We can hold a mirror in our pockets, and we can use it or pay no attention to it during a long day; but, for certain people, mirrors are a matter of life and death. Not just a passing thought, particularly for those with negative feelings regarding their body image, is the fascination with looking at a mirror; this is known as dysmorphophobia or body dysmorphic disorder (BDD).
BDD is a latent psychiatric illness that induces anger and anxiety; depression, social phobia, and even suicide attempts also follow it. Scientific studies have shown that symptoms of the disease can occur from five to eighty years of age, and that both men and women are affected by the disease. Some compulsive behaviours are typically established by people with BDD, such as constantly checking their appearance using mirrors and reflective surfaces or avoiding looking at them at all.
BDD occurs in different ways, such as repeated application of makeup, persistent change of sitting posture, or wearing heavy or loose clothes to mask perceived body defects. Other signs include repeated form and appearance queries, contrasting their appearance and shape to others, aggressiveness, excessive exercise, regular use of sun-tanning or skin lightening products, and frequent exposure without sufficient satisfaction to medical procedures and cosmetic procedures.
BDD needs a doctor who is trained in dealing with this condition or in treating related conditions as a form of mental illness, such as obsessive-compulsive disorder, eating disorders, etc. Selective serotonin reuptake inhibitors (SSRIs), used in the treatment of depression, anxiety, and compulsive disorders, are administered by physicians for treatment.
By improving the way of thinking and results, or generally using an Exposure Response Prevention (ERP) process, doctors could also resort to behavioral and cognitive therapy. In addition to understanding the things that motivate the occurrence of these symptoms, and discovering new ways of thinking and coping with compulsive behaviors, the patient is increasingly introduced to conditions that intrigue compulsive thoughts and a sense of stress against appearance. The doctor can also hold group discussions with individuals who have encountered similar issues, likely in the presence of members of the family. For those who have mild to moderate symptoms, this method is applicable.
Scientists have recently warned against the inappropriate use of technology and certain smartphone apps. As per the health.com website, they contribute significantly to resorting to cosmetic surgery; applying face filters could make certain people feel that without them, their faces are distorted. Surgeons find that 55 percent of patients undergo cosmetic surgery to enhance their appearance in selfies, which rose from 42 percent in 2015, according to the JAMA Facial Plastic Surgery medical journal.
An electronic gadget called HiMirror, which has an in-built camera and measures the condition of the skin on a scale of 1-100 percent, was unveiled by the Daily Mail. The system offers a skincare routine that discusses your personal needs and provides esthetic tips; this makes doctors view such new technologies as explanations for BDD, which leads to psychological problems. In Britain, figures also show that one in fifty individuals suffers from this condition.

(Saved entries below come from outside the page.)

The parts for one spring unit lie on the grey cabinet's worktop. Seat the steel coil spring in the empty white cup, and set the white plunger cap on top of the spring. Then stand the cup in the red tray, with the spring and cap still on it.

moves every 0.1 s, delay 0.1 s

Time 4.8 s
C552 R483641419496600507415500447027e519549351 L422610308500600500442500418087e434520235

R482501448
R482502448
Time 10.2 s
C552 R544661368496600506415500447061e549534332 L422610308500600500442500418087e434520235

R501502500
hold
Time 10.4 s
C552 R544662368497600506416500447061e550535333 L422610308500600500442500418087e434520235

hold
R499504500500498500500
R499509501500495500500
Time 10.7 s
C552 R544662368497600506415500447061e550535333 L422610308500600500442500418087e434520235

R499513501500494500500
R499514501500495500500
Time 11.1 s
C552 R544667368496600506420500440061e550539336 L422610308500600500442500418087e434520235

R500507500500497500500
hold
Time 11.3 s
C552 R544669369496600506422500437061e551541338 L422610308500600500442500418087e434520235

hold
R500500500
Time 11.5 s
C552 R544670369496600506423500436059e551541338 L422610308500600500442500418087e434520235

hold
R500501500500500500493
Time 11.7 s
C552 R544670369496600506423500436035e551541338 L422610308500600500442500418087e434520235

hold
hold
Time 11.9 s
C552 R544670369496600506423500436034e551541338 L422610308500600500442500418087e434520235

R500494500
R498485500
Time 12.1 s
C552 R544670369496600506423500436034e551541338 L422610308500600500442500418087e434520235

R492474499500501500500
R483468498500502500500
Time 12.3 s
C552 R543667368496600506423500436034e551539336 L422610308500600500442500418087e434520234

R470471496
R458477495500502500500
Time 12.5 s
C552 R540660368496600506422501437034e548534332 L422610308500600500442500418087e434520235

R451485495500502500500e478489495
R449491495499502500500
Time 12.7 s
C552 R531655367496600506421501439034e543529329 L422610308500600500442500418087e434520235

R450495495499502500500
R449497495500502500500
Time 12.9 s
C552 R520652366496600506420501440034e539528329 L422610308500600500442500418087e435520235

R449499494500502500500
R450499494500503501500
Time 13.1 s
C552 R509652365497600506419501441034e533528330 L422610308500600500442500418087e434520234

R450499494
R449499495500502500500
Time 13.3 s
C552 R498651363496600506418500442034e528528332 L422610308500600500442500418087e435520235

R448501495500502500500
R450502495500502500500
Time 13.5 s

Finally, recent studies have suggested some strategies to strengthen your relationship with yourself, such as self-care, consuming healthy foods, and doing workouts such as running and yoga, when dealing with the condition. It is also beneficial to write diaries to convey anxiety, rage, etc., so you will know the strategies you want to resolve as you obey your feelings and mood swings. Last but not least, performing charitable work brings out the best characteristics of the patient and helps to embrace oneself.